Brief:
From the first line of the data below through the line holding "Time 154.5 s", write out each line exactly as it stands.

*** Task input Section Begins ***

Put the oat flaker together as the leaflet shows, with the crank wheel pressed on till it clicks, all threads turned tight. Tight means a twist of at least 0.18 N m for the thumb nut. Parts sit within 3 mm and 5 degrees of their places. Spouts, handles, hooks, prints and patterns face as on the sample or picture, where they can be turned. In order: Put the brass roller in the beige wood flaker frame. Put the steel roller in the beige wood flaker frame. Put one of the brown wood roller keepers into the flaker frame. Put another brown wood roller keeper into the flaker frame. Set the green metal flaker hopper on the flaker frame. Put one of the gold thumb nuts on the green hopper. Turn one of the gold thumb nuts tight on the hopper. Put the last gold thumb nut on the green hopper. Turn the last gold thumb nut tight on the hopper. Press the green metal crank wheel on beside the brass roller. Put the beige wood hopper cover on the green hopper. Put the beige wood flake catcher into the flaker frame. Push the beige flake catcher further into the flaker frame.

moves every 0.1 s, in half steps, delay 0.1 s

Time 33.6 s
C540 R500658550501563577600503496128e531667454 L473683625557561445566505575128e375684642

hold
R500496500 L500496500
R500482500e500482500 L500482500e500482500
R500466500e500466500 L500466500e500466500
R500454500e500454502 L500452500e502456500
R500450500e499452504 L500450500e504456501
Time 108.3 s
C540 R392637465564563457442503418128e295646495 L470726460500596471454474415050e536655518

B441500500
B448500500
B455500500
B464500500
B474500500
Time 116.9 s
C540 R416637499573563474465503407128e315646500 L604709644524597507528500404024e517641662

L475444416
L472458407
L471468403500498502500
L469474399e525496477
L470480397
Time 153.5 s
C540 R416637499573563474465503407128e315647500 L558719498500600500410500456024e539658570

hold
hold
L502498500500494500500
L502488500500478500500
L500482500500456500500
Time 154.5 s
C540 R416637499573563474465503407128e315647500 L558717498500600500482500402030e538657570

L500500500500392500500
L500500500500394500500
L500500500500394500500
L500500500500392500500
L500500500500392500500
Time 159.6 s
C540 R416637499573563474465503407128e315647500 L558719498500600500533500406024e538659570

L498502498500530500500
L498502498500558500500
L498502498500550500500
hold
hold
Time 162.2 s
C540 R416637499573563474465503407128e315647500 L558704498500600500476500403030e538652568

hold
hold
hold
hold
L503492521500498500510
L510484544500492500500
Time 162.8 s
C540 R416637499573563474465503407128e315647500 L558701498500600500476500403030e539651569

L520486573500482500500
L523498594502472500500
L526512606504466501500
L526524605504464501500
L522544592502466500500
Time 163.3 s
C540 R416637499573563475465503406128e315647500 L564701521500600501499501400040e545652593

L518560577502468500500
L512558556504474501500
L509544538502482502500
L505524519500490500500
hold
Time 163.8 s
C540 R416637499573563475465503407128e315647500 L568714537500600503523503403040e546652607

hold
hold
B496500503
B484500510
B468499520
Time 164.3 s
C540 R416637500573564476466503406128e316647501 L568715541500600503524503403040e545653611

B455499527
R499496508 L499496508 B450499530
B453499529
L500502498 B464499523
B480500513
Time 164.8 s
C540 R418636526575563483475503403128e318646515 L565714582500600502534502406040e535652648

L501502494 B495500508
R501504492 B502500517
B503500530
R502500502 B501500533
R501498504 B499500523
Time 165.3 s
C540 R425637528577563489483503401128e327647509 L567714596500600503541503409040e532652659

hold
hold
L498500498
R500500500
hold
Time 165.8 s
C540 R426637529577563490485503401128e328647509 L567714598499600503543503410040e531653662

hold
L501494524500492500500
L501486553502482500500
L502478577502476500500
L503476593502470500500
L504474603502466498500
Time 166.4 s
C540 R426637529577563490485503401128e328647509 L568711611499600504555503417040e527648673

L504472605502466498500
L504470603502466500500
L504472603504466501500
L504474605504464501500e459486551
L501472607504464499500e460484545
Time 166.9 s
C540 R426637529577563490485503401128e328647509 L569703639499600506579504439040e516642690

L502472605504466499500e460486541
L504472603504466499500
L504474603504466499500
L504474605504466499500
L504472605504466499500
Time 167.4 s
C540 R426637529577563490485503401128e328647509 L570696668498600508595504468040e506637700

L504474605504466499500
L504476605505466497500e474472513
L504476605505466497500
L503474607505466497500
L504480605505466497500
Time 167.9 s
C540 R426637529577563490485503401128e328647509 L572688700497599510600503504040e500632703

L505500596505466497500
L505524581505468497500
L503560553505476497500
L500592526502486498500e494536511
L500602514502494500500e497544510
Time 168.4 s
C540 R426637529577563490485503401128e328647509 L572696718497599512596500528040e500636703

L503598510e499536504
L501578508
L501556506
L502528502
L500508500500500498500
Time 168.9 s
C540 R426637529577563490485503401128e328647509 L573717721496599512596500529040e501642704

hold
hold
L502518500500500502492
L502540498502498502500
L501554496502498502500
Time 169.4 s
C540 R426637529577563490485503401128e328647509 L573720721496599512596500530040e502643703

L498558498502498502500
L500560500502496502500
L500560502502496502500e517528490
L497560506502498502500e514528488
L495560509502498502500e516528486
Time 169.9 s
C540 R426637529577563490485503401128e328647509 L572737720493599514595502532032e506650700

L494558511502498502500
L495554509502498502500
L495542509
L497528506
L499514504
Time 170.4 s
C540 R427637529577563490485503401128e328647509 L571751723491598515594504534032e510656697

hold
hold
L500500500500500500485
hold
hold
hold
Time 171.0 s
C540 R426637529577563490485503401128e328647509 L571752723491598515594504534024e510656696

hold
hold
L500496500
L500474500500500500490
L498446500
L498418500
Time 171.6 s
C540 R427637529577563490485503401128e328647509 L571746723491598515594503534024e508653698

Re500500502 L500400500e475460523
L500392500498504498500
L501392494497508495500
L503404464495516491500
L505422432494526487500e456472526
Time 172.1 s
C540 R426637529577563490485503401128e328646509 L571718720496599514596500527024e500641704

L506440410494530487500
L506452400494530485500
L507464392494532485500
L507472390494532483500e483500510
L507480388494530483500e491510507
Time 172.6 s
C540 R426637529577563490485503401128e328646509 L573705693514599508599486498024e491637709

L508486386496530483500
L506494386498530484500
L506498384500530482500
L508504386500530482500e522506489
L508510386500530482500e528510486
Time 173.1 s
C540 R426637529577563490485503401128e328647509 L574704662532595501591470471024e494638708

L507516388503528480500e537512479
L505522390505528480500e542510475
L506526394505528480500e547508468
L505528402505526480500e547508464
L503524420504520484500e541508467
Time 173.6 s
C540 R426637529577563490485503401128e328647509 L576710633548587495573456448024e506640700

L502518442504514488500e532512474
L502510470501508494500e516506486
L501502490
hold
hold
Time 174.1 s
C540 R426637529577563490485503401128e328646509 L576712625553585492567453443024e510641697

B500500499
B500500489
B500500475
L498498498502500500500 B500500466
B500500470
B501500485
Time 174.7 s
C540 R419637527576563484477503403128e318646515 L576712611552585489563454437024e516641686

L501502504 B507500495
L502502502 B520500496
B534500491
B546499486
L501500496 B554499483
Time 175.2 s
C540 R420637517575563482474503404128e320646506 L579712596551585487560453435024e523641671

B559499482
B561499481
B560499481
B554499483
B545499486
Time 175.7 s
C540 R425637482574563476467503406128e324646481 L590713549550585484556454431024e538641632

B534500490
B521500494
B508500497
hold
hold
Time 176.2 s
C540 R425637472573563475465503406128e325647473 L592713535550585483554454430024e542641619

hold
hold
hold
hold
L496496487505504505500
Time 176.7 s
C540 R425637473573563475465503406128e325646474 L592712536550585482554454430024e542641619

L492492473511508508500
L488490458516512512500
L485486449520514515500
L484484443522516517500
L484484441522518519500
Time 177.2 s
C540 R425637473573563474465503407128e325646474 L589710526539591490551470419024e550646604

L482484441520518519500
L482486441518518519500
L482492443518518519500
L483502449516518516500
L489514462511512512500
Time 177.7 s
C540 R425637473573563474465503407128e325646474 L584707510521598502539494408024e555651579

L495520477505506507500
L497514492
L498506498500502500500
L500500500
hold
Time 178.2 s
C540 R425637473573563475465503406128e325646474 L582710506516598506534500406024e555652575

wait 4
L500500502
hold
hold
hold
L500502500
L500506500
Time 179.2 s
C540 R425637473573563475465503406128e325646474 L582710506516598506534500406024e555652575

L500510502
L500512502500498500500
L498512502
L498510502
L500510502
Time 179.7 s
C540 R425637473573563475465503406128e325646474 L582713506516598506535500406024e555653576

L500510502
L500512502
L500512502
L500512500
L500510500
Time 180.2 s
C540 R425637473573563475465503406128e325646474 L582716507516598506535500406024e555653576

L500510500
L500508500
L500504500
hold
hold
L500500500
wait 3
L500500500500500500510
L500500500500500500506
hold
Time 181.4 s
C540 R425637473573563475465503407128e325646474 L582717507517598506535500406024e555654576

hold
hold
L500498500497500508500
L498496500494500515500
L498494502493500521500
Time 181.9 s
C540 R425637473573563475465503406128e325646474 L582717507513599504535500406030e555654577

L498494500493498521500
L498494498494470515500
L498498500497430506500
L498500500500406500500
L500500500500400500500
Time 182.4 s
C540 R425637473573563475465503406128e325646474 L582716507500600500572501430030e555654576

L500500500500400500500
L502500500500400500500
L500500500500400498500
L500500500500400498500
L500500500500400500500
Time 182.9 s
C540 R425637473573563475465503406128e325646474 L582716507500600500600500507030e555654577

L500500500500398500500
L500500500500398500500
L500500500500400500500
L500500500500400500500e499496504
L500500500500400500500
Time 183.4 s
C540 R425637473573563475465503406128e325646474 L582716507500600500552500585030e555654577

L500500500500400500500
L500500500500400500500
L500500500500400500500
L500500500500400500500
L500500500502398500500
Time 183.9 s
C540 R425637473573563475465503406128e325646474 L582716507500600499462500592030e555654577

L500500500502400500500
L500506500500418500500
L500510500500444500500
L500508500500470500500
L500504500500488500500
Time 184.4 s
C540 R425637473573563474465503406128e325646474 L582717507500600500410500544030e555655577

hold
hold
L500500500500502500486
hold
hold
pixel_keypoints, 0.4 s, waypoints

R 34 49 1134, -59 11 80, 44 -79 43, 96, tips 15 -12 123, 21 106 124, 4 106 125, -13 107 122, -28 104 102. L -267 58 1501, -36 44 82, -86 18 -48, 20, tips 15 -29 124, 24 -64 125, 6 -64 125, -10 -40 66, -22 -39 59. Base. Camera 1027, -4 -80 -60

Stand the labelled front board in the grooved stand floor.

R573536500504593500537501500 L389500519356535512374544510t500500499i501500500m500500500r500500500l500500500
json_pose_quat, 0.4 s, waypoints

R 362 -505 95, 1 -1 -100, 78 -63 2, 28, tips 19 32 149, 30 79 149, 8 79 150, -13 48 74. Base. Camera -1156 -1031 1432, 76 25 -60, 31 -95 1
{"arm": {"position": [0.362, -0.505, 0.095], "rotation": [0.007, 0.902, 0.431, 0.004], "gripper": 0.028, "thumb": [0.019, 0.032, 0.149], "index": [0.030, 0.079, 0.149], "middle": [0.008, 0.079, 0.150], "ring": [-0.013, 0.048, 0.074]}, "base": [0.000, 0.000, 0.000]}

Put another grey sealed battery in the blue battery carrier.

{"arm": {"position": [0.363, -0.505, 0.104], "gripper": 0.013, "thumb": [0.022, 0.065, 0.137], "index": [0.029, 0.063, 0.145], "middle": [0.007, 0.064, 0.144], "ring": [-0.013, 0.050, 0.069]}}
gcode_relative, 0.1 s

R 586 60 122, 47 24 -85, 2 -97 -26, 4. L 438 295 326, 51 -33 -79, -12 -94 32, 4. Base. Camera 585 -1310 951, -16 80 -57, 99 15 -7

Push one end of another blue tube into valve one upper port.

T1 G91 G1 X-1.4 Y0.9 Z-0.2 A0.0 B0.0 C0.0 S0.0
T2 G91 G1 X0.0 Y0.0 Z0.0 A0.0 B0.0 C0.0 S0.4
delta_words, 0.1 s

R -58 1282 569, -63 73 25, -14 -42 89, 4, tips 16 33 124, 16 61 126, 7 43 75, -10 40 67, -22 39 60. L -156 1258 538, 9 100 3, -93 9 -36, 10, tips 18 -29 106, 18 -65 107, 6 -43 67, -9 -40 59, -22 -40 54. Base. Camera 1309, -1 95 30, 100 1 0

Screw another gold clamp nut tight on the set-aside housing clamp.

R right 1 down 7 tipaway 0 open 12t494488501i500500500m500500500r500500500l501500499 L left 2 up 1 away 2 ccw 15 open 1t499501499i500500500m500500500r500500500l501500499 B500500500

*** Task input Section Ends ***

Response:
Put the oat flaker together as the leaflet shows, with the crank wheel pressed on till it clicks, all threads turned tight. Tight means a twist of at least 0.18 N m for the thumb nut. Parts sit within 3 mm and 5 degrees of their places. Spouts, handles, hooks, prints and patterns face as on the sample or picture, where they can be turned. In order: Put the brass roller in the beige wood flaker frame. Put the steel roller in the beige wood flaker frame. Put one of the brown wood roller keepers into the flaker frame. Put another brown wood roller keeper into the flaker frame. Set the green metal flaker hopper on the flaker frame. Put one of the gold thumb nuts on the green hopper. Turn one of the gold thumb nuts tight on the hopper. Put the last gold thumb nut on the green hopper. Turn the last gold thumb nut tight on the hopper. Press the green metal crank wheel on beside the brass roller. Put the beige wood hopper cover on the green hopper. Put the beige wood flake catcher into the flaker frame. Push the beige flake catcher further into the flaker frame.

moves every 0.1 s, in half steps, delay 0.1 s

Time 33.6 s
C540 R500658550501563577600503496128e531667454 L473683625557561445566505575128e375684642

hold
R500496500 L500496500
R500482500e500482500 L500482500e500482500
R500466500e500466500 L500466500e500466500
R500454500e500454502 L500452500e502456500
R500450500e499452504 L500450500e504456501
Time 108.3 s
C540 R392637465564563457442503418128e295646495 L470726460500596471454474415050e536655518

B441500500
B448500500
B455500500
B464500500
B474500500
Time 116.9 s
C540 R416637499573563474465503407128e315646500 L604709644524597507528500404024e517641662

L475444416
L472458407
L471468403500498502500
L469474399e525496477
L470480397
Time 153.5 s
C540 R416637499573563474465503407128e315647500 L558719498500600500410500456024e539658570

hold
hold
L502498500500494500500
L502488500500478500500
L500482500500456500500
Time 154.5 s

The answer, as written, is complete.